The point of this post is just to ruminate on how much players knowingly deviating from basic strategy costs them. Is it meaningful, slight, or a rounding error?

One of my favorite regulars comes to the table with a strategy card. Of course he doesn't need it at my table, and he actually does make a mistake occasionally. Many other players "sort of" know basic strategy, but there are a few plays they tend to try to outguess basic strategy. For example, 99 vs. 8. It doesn't seem super-intuitive to split, because a dealer 8 is a pretty good card for the dealer and when you split and don't get a 10, you've degraded your hand. So they stand. Splitting 8's against an Ace seems super-scary; who wants to put more money on the table against an Ace?

But these are extremely costly errors. Hitting 88 vs. A costs about 0.15; standing 99 vs. 8 costs 0.12. These compare to 0.068 for standing on 16 vs. 7.

Maybe one of these days I'll expend the energy to create a spreadsheet with all the relevant combinations, frequencies, and net cost. 88 vs. A comes up 0.000444 of the time, so if that is the ONLY error you ever make, you will give up .0000666, or about 7 thousandth's of a percent. So the house edge goes from .0060000 to .0060666. Of course, the players who will try to outguess basic strategy won't make only one error, they'll make many. And all you have to do is put a nickel on Lucky Ladies once an hour and you've just given away more than even a big deviation will cost.

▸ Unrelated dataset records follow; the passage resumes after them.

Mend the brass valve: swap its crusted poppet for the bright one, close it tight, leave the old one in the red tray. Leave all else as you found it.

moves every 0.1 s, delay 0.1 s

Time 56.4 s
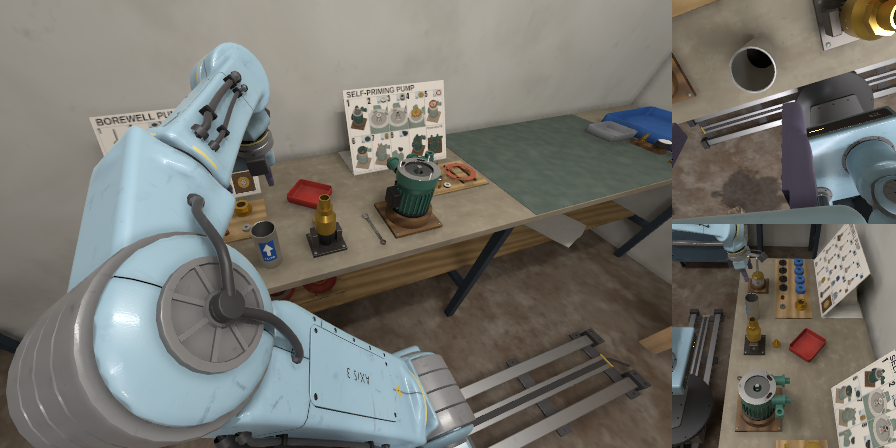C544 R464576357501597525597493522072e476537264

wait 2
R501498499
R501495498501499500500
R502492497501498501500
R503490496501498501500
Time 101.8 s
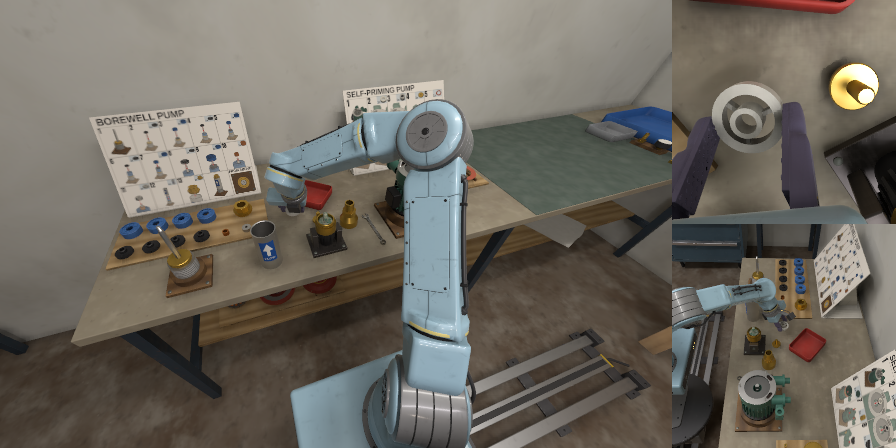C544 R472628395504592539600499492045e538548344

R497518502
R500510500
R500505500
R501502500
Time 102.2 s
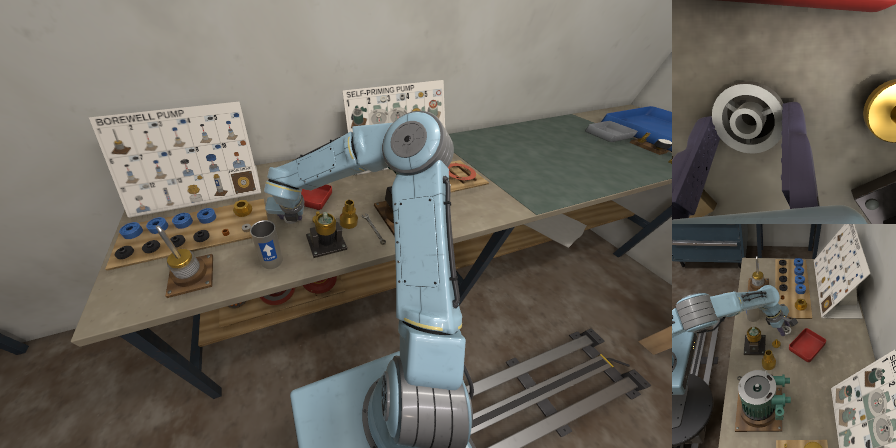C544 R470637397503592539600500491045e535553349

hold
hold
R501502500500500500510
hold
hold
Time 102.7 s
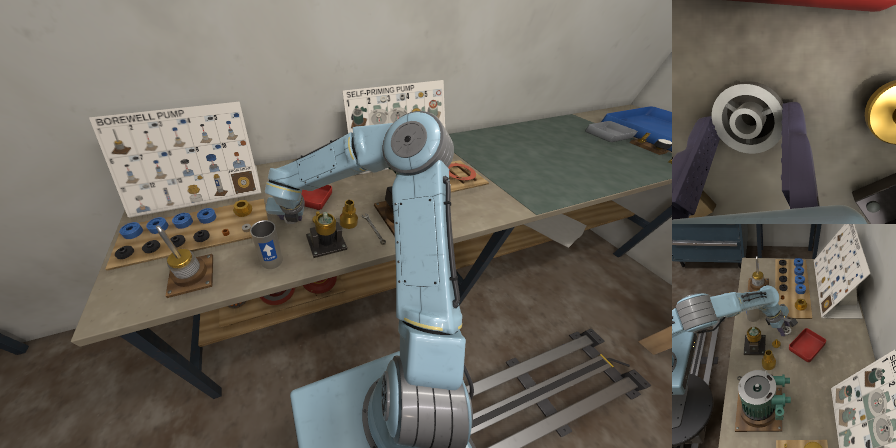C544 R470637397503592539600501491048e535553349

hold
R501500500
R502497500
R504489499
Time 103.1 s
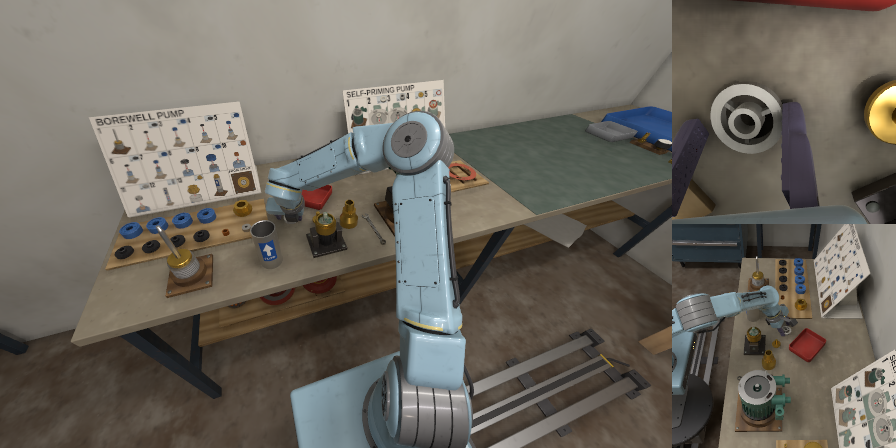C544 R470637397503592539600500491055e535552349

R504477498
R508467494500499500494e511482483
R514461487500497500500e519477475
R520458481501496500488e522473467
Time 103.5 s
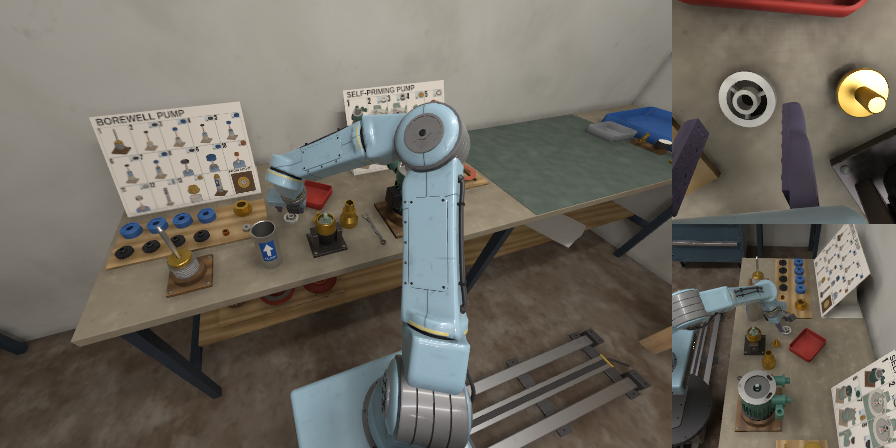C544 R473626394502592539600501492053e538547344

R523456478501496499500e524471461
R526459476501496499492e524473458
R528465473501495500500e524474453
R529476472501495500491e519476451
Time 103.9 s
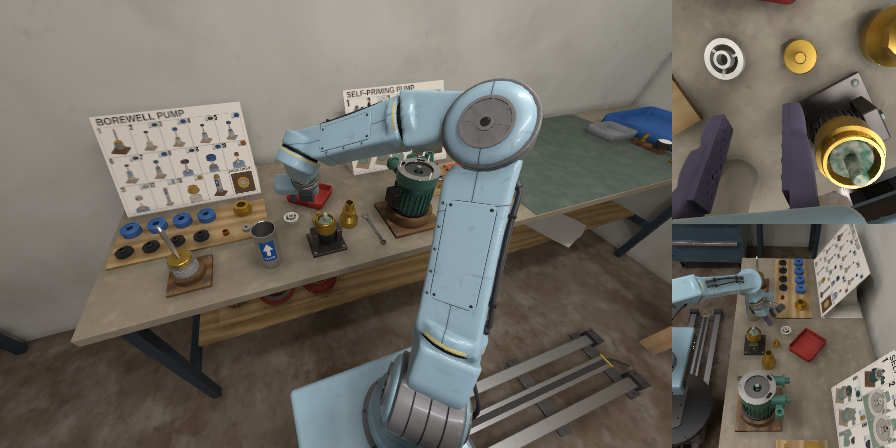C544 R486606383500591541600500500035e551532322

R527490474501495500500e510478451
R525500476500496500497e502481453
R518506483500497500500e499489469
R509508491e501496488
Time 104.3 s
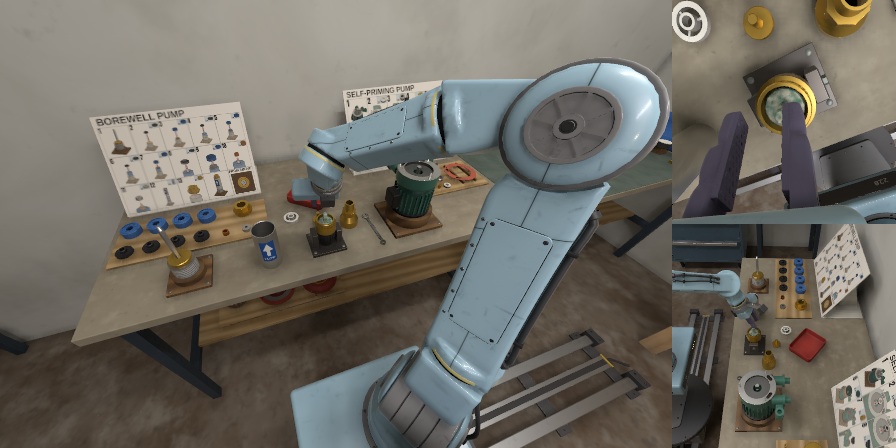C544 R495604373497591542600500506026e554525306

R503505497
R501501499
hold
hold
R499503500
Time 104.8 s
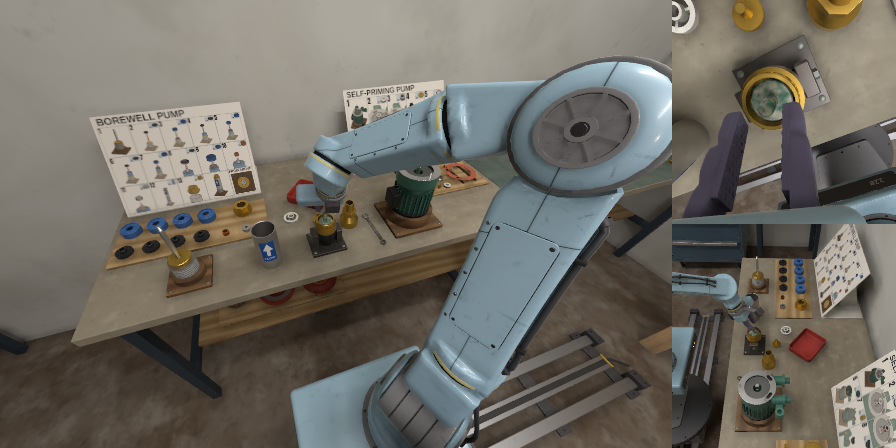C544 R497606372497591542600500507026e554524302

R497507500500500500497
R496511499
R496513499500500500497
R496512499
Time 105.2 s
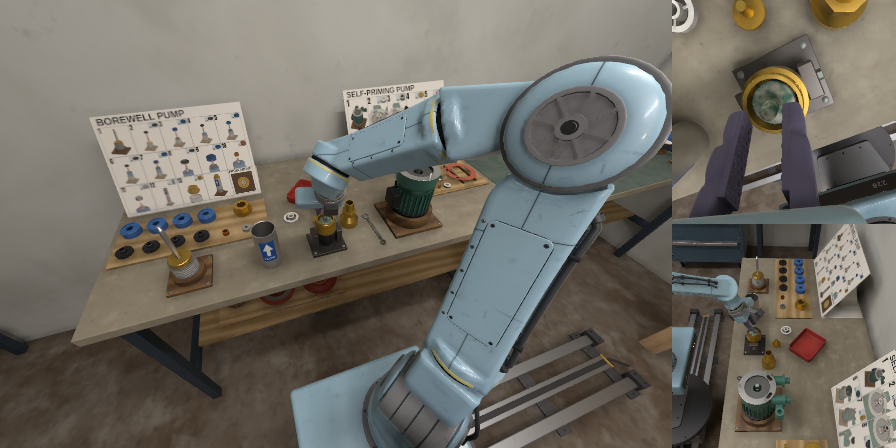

But it does suggest that blackjack is an easy game. Learn basic strategy (easy), and use it without thinking. Maybe if you have a vibe about the number of high/low cards (obviously this entire post assumes non-counters) you could decide to stand on 16 vs. 10. But don't try to guess.

__________________________

On another topic, I had another (I think) counter tonight. So it all starts in a weird way. I made a mistake in a payout and there was a bit of a fuss (it was a push but I had taken the chips into the rack, nobody was sure how much, he had doubled, so we had to call the eye in the sky), and as this is dragging on he says "Now I lost the count." Hmm, let's not call that a confession, but certainly enough to make my antennae stick up. He had bought in for $1K but was playing at or near the table minimum of $15; most players don't buy in for 65x their bet, so it feels like he wanted to have the cheques for a big bet if the count got really high. He occasionally put up a nickel on Lucky Ladies when his main bet rose. With all our side bets, I usually don't have the mental bandwidth to monitor a players bets and especially not to count, but no one was playing side bets and I could look and see, for example, the count on the current hand is +3 and his bet goes up, or -2 and his bet goes down. Surely enough to let the boss know. He left at one point, leaving his chips, and I called my floor and whispered that I might have a counter, and he told the pit manager. Now it gets interesting. We are trained to deal to about 80% penetration, but when I shuffled I cut the shoe down to 60%. I went on break, and when I came back his chips were gone. I asked if he had left, and the players told me that he came back, played a couple of hands, and left. I wonder if he didn't see where I put the cut card and decide to get out while the getting was good. Maybe they'd remember him when they came back and maybe they wouldn't, but why take the chance? I have no doubt that no other dealer in the joint could flag a counter, and I'm qutting in two days, so maybe he'll come back and be able to ply his (our?) trade.

We are really not encouraged to use initiative, but I think everyone understand that I'm smarter than the average bear and that just like a player shouldn't try to outguess the strategy card, they shouldn't try to outguess me on counters.

Only two more days though and then I'm outta there. Moving to Vegas next month.